The site identifiers of interest are:

site_id_405284 = '405284' # SUNDAY CREEK @ MT DISAPPOINTMENT
site_id_405288 = '405288' # SUNDAY CREEK @ MT DISAPPOINTMENT (US SUNDAY CK. STORAGE
site_id_405287 = '405287' # WESTCOTT CREEK @ MT DISAPPOINTMENT US SUNDAY CK STORAGE
site_id_405239 = '405239' # SUNDAY CREEK @ CLONBINANE
# This took me a bit of time to figure out how to extract cumecs.
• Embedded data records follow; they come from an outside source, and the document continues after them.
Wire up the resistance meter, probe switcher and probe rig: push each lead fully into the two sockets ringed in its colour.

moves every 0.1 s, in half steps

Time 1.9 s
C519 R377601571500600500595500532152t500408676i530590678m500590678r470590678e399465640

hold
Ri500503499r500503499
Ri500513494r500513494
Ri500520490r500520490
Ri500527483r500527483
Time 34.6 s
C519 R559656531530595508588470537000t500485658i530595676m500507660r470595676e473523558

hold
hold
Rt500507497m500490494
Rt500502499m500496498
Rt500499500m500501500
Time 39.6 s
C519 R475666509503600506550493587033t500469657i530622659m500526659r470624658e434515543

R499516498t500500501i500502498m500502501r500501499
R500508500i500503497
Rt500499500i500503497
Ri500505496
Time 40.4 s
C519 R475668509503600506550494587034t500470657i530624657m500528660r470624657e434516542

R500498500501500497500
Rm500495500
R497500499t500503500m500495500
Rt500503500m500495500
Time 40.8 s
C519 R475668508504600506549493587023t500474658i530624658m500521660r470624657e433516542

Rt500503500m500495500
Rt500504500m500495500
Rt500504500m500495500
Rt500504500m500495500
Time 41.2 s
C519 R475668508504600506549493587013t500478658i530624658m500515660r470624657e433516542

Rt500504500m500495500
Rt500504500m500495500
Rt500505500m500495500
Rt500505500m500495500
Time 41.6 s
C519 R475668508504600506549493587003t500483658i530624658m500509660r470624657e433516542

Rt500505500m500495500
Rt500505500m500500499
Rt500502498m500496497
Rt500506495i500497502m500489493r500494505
One has to figure out that the 'varfrom' in the query parameter needs to bhe the river level in metres. 
var_code_level_metres = '100' # 
var_code_cumecs = '140' # cumecs
var_code_mlpd = '141' # ML/Day
ver = {
  'ver': '2.0'
}

#station_list = '405288' # don't set as 1-element list though: fails...

station_list = ','.join([
site_id_405284,
site_id_405288,
site_id_405287,
site_id_405239,
])

def dt_str(x): return x.strftime('%Y%m%d%H%M%S')

get_ts = {
    'function':'get_ts_traces',
    'version':'2',
    'params':{
        'site_list':station_list,
        'datasource':'A', # THere are other codes, but this one is the only that returned something so far I can see.
        'varfrom':var_code_level_metres,
        'varto':var_code_cumecs,
        'start_time':'20220101000000',
        'end_time':'20220529000000',
        'interval':'day',
        'multiplier':'1',
        'data_type':'mean',
    }
}
query = vic_url_builder(get_ts, ver)
response = requests.get(query)
if response.status_code == requests.codes.ok:
    print('Return Json')
    print(response.headers['content-type'])
    response_json = response.json()

# for visualisation in a notebook (not sure about rendered in a blog?)
JSON(response_json)
Return Json
text/html
<IPython.core.display.JSON object>
type(response_json)
dict
traces = response_json['return']['traces']
len(traces)
2

We got only trace time series for 2 of the 4 sites. This is because these sites have no recent data, at least not for the preiod of interest. Fair enough. For instance 405284 SUNDAY CREEK @ MT DISAPPOINTMENT functioned from from 23/06/1981 to 05/07/1984

traces[0].keys()
dict_keys(['error_num', 'compressed', 'site_details', 'quality_codes', 'trace', 'varfrom_details', 'site', 'varto_details'])
traces[0]['site']
'405288'
tr = traces[0]
tr['quality_codes']
{'255': '',
 '100': 'Irregular data, use with caution.',
 '2': 'Good quality data - minimal editing required. +/- 0mm - 10mm Drift correction'}
traces[1]['quality_codes']
{'255': '',
 '150': 'Rating extrapolated above 1.5x maximum flow gauged.',
 '149': 'Rating extrapolated 1.5 times the maximum flow gauged.',
 '2': 'Good quality data - minimal editing required. +/- 0mm - 10mm Drift correction'}

So this has good quality data, and some missing data (255). I am a bit puzzled by the codes for ratings beyond the max flow gauge, but the value appears to be sometimes zero flows in the data. Odd.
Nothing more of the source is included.